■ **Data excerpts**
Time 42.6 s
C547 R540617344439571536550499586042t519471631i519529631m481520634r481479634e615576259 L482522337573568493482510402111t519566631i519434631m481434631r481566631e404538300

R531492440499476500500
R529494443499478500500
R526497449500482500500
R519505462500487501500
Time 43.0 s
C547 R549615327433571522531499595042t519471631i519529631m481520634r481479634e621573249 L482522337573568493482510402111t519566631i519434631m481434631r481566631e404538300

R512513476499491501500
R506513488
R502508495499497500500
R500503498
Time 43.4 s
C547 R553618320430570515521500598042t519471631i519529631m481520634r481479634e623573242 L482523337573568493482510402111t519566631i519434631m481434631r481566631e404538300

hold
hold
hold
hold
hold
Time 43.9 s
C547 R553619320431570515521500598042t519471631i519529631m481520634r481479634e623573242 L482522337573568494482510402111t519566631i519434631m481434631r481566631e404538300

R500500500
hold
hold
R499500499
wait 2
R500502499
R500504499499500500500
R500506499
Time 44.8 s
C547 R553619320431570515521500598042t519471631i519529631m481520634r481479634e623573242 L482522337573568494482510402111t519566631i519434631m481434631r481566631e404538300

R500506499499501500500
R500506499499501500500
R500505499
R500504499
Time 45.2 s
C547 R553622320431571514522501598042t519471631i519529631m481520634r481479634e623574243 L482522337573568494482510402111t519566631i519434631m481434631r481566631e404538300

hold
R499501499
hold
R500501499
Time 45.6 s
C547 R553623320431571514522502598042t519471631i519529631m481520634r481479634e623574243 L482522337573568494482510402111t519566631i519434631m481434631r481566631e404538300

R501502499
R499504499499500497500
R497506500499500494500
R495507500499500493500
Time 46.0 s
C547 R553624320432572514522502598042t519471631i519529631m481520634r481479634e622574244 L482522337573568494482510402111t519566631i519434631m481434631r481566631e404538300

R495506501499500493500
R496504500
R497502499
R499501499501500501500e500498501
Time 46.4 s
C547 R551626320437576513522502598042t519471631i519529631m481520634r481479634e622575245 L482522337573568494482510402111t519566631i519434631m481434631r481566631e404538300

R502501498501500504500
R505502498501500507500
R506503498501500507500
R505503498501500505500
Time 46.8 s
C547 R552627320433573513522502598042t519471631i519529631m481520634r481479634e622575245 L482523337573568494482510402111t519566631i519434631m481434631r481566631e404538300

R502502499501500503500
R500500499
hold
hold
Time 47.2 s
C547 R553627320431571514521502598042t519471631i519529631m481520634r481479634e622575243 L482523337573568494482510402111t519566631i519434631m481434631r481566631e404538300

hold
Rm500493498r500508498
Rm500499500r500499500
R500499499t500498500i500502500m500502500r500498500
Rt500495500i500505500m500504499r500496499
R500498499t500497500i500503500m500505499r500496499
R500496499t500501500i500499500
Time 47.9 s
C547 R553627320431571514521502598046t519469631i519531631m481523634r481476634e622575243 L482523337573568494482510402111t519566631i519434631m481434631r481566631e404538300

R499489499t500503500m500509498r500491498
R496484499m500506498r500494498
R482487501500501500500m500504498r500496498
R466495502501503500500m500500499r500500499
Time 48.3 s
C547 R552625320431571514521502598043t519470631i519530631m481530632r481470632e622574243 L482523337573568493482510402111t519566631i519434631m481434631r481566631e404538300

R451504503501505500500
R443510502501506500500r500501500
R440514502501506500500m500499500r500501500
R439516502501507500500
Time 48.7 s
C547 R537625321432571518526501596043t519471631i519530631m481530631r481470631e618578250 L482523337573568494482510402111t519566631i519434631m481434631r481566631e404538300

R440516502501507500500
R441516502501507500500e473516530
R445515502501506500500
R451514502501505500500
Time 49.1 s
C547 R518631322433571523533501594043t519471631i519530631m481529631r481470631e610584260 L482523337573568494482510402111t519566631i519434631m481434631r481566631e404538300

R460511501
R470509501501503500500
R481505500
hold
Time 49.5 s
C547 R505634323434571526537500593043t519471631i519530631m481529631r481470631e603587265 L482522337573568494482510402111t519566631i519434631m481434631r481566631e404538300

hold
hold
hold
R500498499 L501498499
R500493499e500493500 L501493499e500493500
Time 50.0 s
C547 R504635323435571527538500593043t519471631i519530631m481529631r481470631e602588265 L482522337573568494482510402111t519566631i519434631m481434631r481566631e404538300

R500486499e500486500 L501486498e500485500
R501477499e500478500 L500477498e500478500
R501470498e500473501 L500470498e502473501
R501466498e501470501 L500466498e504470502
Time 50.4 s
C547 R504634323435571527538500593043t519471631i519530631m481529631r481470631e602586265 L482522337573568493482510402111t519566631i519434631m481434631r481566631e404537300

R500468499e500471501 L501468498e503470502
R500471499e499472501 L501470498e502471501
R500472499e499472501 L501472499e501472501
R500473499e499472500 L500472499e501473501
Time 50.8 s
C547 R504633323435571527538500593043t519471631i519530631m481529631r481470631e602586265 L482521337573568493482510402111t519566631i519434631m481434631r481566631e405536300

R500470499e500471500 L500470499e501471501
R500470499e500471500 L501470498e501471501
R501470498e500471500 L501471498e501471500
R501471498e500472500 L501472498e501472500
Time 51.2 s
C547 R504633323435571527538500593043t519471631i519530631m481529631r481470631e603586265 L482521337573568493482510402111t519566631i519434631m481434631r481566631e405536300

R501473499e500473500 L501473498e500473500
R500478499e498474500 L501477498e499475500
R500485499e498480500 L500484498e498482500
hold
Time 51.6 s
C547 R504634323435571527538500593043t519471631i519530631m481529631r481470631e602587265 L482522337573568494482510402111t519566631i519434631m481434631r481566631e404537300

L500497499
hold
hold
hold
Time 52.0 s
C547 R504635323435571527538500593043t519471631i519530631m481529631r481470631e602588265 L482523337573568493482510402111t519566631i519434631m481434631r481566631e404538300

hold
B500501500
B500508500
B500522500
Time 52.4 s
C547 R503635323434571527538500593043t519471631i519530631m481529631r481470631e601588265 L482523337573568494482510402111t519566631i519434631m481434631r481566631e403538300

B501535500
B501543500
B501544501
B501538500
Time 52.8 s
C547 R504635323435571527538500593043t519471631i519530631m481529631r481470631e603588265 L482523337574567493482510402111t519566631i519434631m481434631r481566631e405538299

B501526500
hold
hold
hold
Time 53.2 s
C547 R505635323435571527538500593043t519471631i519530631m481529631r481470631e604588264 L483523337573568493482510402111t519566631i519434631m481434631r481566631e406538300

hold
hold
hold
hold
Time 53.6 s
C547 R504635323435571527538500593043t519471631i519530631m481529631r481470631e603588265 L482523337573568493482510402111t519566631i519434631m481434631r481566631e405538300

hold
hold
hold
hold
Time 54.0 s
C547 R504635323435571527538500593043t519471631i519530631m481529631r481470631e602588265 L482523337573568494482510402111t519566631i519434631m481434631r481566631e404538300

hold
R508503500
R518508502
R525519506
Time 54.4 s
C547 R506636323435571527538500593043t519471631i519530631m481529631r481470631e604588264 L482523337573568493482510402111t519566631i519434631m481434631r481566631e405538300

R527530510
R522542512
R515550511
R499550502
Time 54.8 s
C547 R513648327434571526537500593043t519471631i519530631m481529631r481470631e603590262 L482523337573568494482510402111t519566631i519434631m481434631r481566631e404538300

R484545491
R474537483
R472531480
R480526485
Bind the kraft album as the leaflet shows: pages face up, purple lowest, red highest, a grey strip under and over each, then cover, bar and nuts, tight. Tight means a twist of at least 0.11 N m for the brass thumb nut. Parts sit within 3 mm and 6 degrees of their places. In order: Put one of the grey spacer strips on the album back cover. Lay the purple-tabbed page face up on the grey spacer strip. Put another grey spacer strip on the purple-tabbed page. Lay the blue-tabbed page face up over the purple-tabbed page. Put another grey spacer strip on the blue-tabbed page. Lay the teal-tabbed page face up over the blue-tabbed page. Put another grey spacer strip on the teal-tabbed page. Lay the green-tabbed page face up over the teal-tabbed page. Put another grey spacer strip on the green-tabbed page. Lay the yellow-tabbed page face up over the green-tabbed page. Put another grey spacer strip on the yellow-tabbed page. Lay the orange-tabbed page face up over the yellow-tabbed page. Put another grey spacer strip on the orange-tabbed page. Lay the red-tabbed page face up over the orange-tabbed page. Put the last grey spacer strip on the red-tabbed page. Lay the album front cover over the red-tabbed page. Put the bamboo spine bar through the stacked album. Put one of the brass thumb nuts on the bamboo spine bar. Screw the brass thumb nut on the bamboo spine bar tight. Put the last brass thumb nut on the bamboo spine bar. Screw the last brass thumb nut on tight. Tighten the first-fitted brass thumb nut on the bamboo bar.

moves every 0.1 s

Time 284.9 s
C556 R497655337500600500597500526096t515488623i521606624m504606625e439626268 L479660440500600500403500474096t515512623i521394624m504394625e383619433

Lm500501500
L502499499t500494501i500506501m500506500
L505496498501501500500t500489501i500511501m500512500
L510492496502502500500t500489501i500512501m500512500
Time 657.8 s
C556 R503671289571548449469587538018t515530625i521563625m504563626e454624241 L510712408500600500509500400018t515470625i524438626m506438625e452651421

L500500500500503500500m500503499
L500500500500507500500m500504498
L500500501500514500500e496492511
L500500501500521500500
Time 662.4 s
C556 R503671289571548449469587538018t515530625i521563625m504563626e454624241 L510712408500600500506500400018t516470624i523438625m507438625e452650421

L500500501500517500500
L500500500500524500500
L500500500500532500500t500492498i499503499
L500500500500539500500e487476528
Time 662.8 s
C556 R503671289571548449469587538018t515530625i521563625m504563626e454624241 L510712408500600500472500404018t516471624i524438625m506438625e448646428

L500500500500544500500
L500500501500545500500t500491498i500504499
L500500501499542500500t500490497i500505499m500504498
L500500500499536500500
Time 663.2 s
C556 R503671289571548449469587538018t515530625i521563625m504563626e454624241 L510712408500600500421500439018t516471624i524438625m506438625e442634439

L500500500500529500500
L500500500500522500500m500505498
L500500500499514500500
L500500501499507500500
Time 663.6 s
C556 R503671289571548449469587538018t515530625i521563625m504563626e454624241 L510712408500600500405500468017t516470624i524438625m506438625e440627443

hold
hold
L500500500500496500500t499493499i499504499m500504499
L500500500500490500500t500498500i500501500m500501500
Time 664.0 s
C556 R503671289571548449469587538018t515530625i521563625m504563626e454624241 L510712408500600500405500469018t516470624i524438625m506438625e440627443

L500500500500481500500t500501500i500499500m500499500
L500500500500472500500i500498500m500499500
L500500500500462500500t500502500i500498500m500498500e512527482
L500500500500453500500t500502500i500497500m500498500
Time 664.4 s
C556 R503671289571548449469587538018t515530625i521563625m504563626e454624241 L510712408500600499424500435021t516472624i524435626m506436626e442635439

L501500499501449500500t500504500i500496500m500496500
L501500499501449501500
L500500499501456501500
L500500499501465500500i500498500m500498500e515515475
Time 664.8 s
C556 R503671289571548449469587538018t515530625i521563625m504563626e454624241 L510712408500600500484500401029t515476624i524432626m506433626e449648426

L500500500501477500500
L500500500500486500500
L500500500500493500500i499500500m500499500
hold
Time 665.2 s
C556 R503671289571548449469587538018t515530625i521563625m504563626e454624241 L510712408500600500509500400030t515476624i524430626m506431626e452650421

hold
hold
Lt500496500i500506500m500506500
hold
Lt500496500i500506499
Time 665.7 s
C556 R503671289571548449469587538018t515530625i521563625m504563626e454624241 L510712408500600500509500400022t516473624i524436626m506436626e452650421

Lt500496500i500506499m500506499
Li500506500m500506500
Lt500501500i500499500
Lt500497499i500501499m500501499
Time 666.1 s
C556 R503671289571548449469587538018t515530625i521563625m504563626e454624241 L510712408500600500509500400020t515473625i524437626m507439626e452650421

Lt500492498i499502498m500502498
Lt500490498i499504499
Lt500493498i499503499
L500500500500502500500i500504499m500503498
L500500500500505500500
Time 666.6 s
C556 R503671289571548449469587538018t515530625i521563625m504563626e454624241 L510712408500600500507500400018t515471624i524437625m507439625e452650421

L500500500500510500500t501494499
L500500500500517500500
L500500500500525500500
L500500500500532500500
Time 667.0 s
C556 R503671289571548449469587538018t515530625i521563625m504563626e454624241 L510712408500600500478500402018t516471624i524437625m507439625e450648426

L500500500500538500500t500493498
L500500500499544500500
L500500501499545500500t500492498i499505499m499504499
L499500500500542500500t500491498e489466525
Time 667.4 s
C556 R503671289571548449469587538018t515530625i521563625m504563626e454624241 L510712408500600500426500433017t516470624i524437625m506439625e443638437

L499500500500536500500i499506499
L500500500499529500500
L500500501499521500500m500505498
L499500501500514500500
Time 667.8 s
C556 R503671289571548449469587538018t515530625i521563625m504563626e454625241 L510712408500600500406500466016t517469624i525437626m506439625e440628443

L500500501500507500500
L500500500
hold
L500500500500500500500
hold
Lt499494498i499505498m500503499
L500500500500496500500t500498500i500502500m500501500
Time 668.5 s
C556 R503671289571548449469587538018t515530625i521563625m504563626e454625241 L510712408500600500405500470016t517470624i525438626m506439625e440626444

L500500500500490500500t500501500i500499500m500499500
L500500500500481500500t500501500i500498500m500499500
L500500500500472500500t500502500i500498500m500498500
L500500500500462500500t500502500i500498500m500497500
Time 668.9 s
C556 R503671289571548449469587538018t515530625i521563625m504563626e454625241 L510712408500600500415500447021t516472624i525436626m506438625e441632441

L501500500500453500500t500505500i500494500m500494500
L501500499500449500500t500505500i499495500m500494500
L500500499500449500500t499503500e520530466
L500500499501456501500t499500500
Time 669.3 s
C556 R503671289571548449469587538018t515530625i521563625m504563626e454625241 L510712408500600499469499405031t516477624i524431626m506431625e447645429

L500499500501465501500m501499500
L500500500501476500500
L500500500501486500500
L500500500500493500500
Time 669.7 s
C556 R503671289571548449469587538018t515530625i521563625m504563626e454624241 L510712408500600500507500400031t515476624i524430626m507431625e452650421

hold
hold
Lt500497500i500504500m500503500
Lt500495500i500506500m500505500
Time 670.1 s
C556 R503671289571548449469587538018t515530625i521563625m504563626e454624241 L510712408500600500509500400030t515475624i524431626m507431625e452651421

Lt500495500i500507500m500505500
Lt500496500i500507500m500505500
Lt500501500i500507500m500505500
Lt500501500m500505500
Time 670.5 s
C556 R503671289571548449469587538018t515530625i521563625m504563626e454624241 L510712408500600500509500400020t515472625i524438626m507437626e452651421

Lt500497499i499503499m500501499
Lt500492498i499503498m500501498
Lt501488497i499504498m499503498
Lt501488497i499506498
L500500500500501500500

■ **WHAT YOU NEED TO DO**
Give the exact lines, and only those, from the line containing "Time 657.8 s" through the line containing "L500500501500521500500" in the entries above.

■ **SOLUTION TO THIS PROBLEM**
Time 657.8 s
C556 R503671289571548449469587538018t515530625i521563625m504563626e454624241 L510712408500600500509500400018t515470625i524438626m506438625e452651421

L500500500500503500500m500503499
L500500500500507500500m500504498
L500500501500514500500e496492511
L500500501500521500500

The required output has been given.